A structured set of objections, weighed in public.

Desk editor's note, referee report, simulated authors' rebuttal, and a circularity audit. Tearing a paper down is the easy half of reading it; the pith above is the substance, this is the friction.

Desk Editor's Note private letter to a colleague

Anisotropic Kitaev chain shows new field-induced four-site, large-cell, and six-site chiral orders explained by an effective model with transverse Ising, DM, and further-neighbor Ising terms, but the perturbation theory's validity at the DMRG field values is not verified.

read the letter

The paper extends the isotropic Kitaev chain to the anisotropic case and locates three field-induced ordered phases that were not reported before: four-site and large-unit-cell orders when the field is mostly along the strong bond, plus a six-site phase with uniform chirality at other angles. DMRG finds the phases and perturbation theory supplies an effective model containing transverse Ising and Dzyaloshinskii-Moriya couplings between unit cells together with field-induced further-neighbor Ising terms. Those terms give a direct account of the observed periodicities and the lifting of the zero-field degeneracy, which is a clear step beyond the isotropic results cited in the abstract.

Referee Report

1 major / 1 minor

Summary. The manuscript examines the ground-state phases of an anisotropic spin-1/2 Kitaev chain in the presence of a magnetic field using density matrix renormalization group (DMRG) calculations. For fields primarily aligned with the strong bond, it reports four-site and large-unit-cell ordered phases, and at certain field angles, a six-site chiral ordered phase with uniform chirality. Perturbation theory is applied to the microscopic Hamiltonian to derive an effective model between unit cells that includes transverse Ising and Dzyaloshinskii-Moriya interactions, along with a field-induced further-neighbor Ising interaction, which are argued to account for the observed ordered states.

Significance. If substantiated, the work offers a concrete mechanism for field-induced ordering in quasi-one-dimensional Kitaev systems, potentially informing studies of two-dimensional Kitaev materials. The use of both numerical DMRG and analytical perturbation theory to connect microscopic parameters to emergent interactions is a positive aspect. However, the central explanatory power hinges on the perturbative expansion being qualitatively reliable at the finite field values studied.

major comments (1)

[Perturbation theory analysis (abstract and methods)] The claim that the effective model explains the DMRG-observed phases assumes the validity of perturbation theory in the magnetic field strength h at the values where the four-site, large-unit-cell, and six-site phases appear. No explicit bounds on the convergence radius, comparison between first- and second-order terms, or energy-scale analysis (e.g., h relative to the anisotropic Kitaev couplings) is referenced, raising the possibility that higher-order terms could renormalize the effective couplings or introduce additional interactions that modify the ordering wave vectors.

minor comments (1)

The abstract mentions 'open questions and challenges' but does not specify them; clarifying these in the conclusion would improve the manuscript's forward-looking value.

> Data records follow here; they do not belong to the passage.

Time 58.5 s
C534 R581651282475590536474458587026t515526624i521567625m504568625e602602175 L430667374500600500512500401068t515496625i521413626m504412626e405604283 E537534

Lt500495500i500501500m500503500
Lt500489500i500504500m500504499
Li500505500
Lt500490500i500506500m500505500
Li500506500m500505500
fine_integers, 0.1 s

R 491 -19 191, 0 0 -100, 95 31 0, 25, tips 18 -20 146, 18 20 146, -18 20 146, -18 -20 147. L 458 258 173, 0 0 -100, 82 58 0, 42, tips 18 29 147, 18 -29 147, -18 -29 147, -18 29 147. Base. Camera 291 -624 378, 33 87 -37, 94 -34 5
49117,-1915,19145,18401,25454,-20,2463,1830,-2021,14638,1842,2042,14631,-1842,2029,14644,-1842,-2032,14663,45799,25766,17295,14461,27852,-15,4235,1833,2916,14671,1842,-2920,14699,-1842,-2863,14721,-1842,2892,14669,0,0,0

Simulated Author's Rebuttal

1 responses · 0 unresolved

We thank the referee for the detailed report and constructive feedback. Below we address the single major comment point by point.

read point-by-point responses

Referee: [Perturbation theory analysis (abstract and methods)] The claim that the effective model explains the DMRG-observed phases assumes the validity of perturbation theory in the magnetic field strength h at the values where the four-site, large-unit-cell, and six-site phases appear. No explicit bounds on the convergence radius, comparison between first- and second-order terms, or energy-scale analysis (e.g., h relative to the anisotropic Kitaev couplings) is referenced, raising the possibility that higher-order terms could renormalize the effective couplings or introduce additional interactions that modify the ordering wave vectors.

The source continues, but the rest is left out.